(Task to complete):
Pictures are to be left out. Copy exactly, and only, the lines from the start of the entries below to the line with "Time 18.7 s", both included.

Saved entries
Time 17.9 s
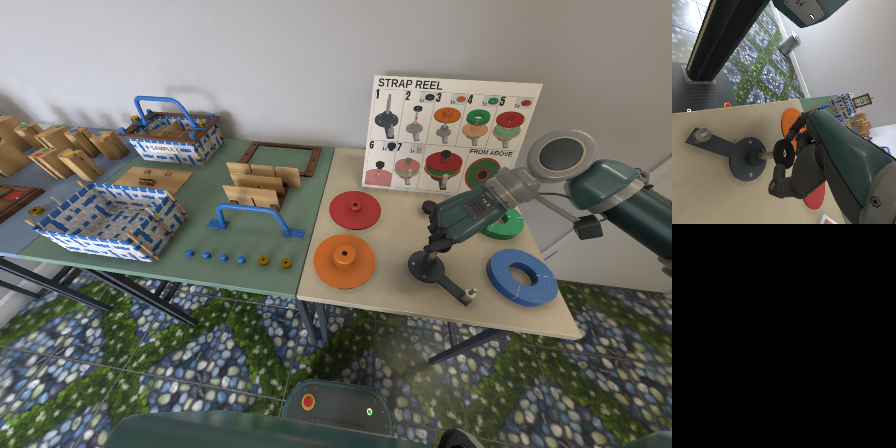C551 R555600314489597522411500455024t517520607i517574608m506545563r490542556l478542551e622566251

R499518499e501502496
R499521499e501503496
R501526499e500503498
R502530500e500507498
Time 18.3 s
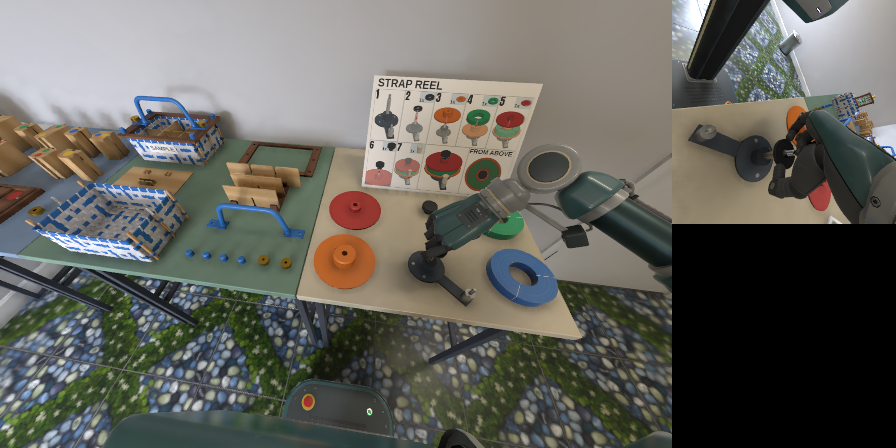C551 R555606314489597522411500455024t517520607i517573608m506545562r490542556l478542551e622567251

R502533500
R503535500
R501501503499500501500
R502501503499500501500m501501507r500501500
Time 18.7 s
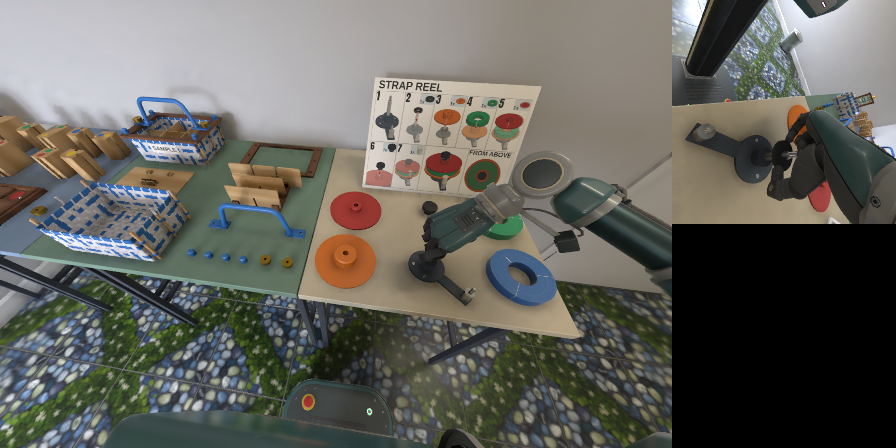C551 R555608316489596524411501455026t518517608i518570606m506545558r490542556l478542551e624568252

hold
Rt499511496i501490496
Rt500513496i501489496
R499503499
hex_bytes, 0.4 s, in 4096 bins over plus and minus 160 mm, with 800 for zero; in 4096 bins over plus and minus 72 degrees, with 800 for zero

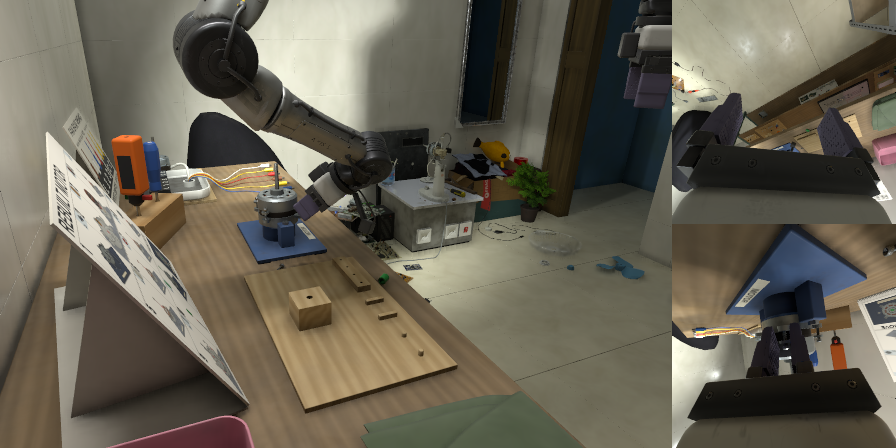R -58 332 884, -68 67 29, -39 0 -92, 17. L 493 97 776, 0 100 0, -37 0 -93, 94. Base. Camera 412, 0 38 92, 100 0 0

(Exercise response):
Time 17.9 s
C551 R555600314489597522411500455024t517520607i517574608m506545563r490542556l478542551e622566251

R499518499e501502496
R499521499e501503496
R501526499e500503498
R502530500e500507498
Time 18.3 s
C551 R555606314489597522411500455024t517520607i517573608m506545562r490542556l478542551e622567251

R502533500
R503535500
R501501503499500501500
R502501503499500501500m501501507r500501500
Time 18.7 s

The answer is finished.